Then he said: "You didn't like it, did you? All that?" with a jerk of his head towards the side street from which the 'bus was lurching away.
I said: "Well! I don't think there seemed to be any real harm in that sort of frivolling. It's very expensive, though, I suppose——"
"Very," said Mr. Brace grimly.
"But, of course, Miss Million has plenty of money to waste. Still, it's rather silly—a lot of grown-up people behaving like that——"
Here I had another mental glimpse of Mr. Burke's reckless, merry, well-bred face, bending over Miss Vi Vassity's common, good-humoured one, with its shrewd, black eyes, its characteristic flash of prominent white teeth; I saw his tall, supple figure whirling round her rather squat, overdressed little shape in that one-step.

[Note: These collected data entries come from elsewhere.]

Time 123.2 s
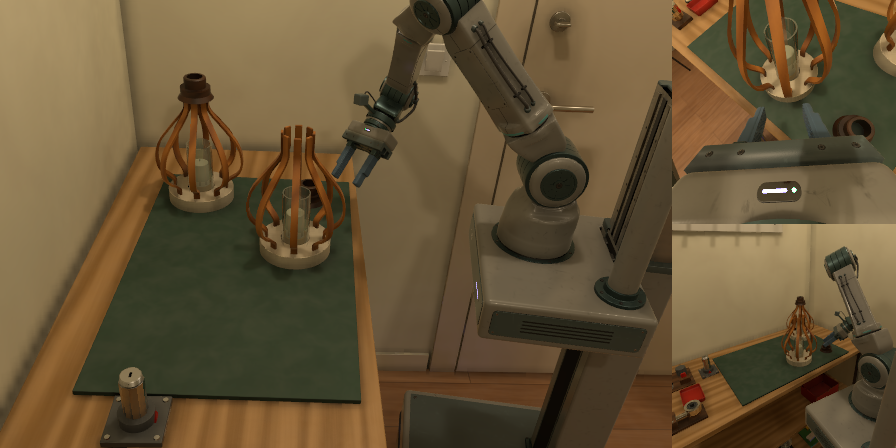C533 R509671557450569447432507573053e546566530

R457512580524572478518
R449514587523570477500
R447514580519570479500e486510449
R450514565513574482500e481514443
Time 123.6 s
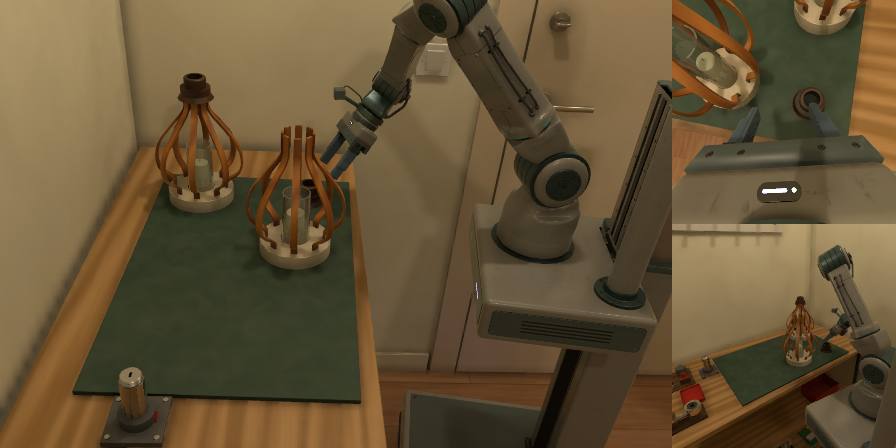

"'Larking' about with all sorts of people they wouldn't otherwise meet, I suppose, and shrieking and 'ragging' like a lot of costers on Hampstead Heath. Yes. Really it was rather like a very much more expensive Bank Holiday crowd. It was only another way of dancing to organs in the street, and of flourishing 'tiddlers,' and of shrieking in swing-boats, and of changing hats. Only all that seems to 'go' with costers. And it doesn't with these people," I said, thinking of Mr. Burke's clean-limbed, public-school, hunting-field look.
"I shall tell Mill—Miss Million that. And she won't like it," I chattered on, as Mr. Brace didn't seem to be going to say anything more. "I really think she's better away from those places, perhaps, after all.
"Late hours won't suit her, I know. Why, she's never been out of bed after half-past ten before in her whole life. And she's never tasted those weird things they were having for supper; hot dressed crab and pastry with mushrooms inside it! As for champagne—well, I expect she'll have a horrid headache to-morrow. I shall have to give her breakfast in bed and look after her like a moth——"
"Miss Lovelace! You must do nothing of the sort. That sort of thing must stop," the young man at my side blurted out. "You oughtn't to be doing that. It's too preposterous——"
This was the second time to-day I'd heard that word applied to my working as Miss Million's maid. The first time the Honourable Jim Burke had said it. Now here was a young man who disagreed with the Honourable Jim on every other point, apparently working himself up into angry excitement over this.